I dug up where I used it. It was a bible in HTML and JS. At first, it was using arrays of arrays of strings (for chapters and verses), but I refactored it to really long strings for each book with those separators. The entire bible is one JSON object in the source, keyed by book and the values are those really long strings.
Splitting, even if it's not re-concatenated (unlikely in practice) would still benefit from the cache-optimization/ lack of garbage collection overhead / consequential bytes in literal RAM, no?
All we need is native Excel support, and HTML5 web support. In web browsers it should be the default copy formatting, and if you’re writing an HTML document these characters should be an alternative to using TD and TR tags.

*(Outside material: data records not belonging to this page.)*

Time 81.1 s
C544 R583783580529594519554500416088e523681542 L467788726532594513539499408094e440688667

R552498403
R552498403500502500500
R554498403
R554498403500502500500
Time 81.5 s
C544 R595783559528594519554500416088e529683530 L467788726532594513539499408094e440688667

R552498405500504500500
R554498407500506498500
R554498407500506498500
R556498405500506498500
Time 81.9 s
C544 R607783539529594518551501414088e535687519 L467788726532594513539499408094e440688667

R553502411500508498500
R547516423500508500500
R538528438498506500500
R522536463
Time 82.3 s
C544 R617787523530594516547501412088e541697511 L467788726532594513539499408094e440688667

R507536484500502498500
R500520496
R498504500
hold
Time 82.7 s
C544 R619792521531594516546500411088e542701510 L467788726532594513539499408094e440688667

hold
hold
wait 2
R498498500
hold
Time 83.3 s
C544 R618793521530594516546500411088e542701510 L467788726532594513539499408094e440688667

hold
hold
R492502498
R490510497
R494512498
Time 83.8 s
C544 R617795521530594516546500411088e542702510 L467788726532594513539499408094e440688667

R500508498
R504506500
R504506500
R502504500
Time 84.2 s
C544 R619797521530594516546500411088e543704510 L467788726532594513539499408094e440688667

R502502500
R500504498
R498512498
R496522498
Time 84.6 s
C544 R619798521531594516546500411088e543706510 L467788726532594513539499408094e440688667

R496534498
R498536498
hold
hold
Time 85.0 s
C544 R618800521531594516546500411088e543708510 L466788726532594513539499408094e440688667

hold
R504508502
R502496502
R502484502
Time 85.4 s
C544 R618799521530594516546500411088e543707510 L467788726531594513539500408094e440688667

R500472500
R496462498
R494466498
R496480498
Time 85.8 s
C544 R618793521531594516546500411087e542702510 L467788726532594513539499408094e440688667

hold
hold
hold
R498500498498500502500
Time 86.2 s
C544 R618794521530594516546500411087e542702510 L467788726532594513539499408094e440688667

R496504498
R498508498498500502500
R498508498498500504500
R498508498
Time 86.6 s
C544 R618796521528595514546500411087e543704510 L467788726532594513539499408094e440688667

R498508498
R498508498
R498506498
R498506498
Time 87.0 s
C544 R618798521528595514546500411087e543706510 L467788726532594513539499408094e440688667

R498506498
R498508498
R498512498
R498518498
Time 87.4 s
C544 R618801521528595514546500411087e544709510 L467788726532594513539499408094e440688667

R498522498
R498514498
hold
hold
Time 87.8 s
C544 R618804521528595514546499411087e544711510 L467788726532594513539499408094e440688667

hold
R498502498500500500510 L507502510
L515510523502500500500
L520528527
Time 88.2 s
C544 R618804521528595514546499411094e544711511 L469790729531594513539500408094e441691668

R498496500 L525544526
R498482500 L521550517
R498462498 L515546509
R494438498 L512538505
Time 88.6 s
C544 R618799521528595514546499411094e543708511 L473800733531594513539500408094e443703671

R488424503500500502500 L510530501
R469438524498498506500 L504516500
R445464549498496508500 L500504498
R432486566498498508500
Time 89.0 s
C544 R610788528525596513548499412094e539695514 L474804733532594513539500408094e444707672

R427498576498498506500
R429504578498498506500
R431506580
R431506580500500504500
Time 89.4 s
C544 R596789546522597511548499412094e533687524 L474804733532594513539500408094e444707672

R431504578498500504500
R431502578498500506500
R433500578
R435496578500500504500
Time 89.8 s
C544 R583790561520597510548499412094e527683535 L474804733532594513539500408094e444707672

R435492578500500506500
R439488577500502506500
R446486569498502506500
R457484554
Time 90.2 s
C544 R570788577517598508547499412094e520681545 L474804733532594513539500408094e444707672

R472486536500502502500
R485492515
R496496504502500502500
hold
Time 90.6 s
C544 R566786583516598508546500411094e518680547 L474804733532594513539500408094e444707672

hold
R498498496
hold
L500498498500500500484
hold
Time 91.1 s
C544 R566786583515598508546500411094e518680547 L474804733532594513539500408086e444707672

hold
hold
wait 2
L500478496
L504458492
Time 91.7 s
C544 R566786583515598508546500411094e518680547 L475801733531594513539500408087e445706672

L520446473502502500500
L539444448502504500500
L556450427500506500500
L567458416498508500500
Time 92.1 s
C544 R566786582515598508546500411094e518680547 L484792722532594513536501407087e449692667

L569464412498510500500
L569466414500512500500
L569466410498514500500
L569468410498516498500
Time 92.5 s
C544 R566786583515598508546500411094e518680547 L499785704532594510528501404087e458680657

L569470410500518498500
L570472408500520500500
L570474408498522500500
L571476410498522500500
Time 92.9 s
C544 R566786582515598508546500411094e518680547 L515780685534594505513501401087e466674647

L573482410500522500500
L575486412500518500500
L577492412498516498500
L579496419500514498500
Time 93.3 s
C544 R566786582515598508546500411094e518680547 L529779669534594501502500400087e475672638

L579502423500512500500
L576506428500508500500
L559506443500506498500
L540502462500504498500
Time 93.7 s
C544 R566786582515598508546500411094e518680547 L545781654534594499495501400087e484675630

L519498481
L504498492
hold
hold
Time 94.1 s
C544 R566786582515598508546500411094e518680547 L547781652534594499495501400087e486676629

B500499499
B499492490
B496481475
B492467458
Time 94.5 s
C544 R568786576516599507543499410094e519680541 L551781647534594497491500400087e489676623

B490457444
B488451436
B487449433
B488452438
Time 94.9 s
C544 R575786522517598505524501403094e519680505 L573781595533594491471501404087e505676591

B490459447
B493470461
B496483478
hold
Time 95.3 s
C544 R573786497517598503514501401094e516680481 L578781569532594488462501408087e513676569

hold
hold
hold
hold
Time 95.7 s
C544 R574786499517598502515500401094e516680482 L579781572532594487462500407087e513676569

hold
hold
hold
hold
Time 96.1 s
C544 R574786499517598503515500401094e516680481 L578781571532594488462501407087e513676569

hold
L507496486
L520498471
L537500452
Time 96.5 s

There are several formats like this, the most well-known is probably canonical S-expressions. Or, if I'm being sadistic, PDF is somewhat like this, too.
For the unlikely event that you are dealing with data with the metacharacters: qsv will use some other control character as the “quote” character to deal with that.
I think this would catch on much more quickly if text editors treated the Record Separator character as a new line, and there was a special character for the Unit Separator.
people saying \034 / \035 are not readable / printable so they don't make good human readable delimiters: make it ,\034 and \n\035. looks like csv, but is actually ascii delimited. just remove last character from all entries.
Maybe I'm missing something, but wouldn't it still need escaping for those ASCII separator characters (or alternatively, a restriction for the stored text not to have them)?
It's true that having to deal with escaping much less often (since the ASCII separator characters are rarer than commas/quotes) would be convenient for manual reading/writing, but I feel that's canceled out by the characters being hard to type/see (likely the reason why they're rare) - and it wouldn't necessarily save on writer/parser code complexity.